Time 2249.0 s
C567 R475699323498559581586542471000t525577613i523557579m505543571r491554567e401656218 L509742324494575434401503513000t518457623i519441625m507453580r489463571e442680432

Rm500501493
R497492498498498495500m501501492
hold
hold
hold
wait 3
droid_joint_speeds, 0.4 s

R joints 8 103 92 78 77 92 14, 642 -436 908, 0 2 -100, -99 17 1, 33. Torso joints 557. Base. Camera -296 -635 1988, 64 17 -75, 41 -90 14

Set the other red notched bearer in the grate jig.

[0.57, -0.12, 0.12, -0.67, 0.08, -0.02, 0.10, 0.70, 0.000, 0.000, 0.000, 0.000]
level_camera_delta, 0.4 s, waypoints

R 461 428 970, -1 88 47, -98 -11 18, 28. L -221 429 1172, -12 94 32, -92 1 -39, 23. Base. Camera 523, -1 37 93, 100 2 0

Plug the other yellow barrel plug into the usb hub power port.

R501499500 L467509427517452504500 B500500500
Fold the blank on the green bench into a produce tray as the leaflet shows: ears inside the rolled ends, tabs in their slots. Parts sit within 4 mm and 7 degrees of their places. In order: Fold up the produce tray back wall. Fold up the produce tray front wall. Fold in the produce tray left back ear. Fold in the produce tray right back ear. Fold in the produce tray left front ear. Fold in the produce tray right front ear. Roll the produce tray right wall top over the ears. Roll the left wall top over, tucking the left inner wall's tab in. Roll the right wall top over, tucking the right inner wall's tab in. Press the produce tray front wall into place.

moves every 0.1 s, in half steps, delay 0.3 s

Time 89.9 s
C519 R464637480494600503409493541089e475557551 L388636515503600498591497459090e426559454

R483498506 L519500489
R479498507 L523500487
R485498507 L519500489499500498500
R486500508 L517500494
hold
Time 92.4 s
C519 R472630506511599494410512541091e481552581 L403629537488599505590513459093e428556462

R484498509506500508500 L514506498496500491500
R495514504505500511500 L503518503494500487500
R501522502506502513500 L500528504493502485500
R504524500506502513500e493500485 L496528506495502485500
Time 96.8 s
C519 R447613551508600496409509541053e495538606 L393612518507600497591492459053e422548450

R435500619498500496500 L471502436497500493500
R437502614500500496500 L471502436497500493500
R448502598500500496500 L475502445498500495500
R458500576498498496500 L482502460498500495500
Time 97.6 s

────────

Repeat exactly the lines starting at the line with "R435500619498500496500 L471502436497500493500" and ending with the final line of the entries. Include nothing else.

R435500619498500496500 L471502436497500493500
R437502614500500496500 L471502436497500493500
R448502598500500496500 L475502445498500495500
R458500576498498496500 L482502460498500495500
Time 97.6 s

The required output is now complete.